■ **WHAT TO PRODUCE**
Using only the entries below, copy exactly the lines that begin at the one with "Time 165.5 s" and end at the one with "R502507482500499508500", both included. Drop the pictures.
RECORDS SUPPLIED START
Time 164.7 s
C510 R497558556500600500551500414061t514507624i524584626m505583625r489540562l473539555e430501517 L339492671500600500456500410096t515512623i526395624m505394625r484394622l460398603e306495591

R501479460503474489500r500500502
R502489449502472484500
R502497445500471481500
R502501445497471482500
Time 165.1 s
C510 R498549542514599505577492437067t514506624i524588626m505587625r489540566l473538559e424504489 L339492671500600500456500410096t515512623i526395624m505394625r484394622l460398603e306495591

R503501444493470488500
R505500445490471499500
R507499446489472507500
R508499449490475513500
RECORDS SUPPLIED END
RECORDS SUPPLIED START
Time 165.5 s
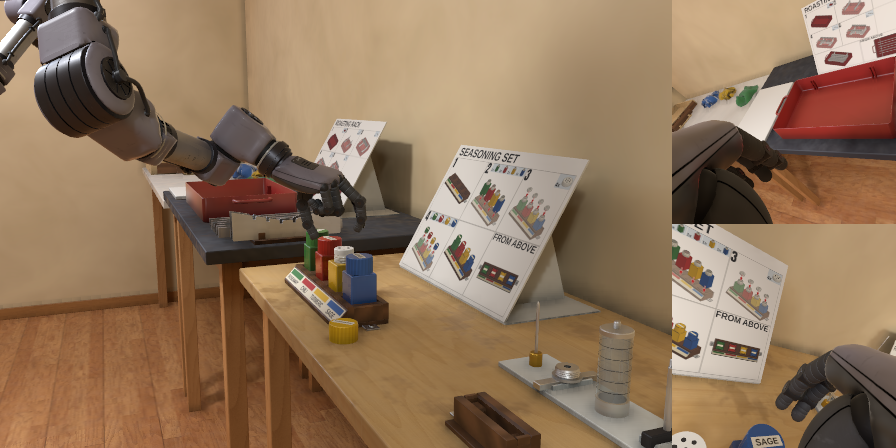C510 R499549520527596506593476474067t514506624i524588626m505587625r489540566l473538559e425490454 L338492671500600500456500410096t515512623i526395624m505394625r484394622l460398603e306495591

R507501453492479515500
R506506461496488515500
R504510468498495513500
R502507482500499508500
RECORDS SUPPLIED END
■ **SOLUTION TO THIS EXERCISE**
Time 165.5 s
C510 R499549520527596506593476474067t514506624i524588626m505587625r489540566l473538559e425490454 L338492671500600500456500410096t515512623i526395624m505394625r484394622l460398603e306495591

R507501453492479515500
R506506461496488515500
R504510468498495513500
R502507482500499508500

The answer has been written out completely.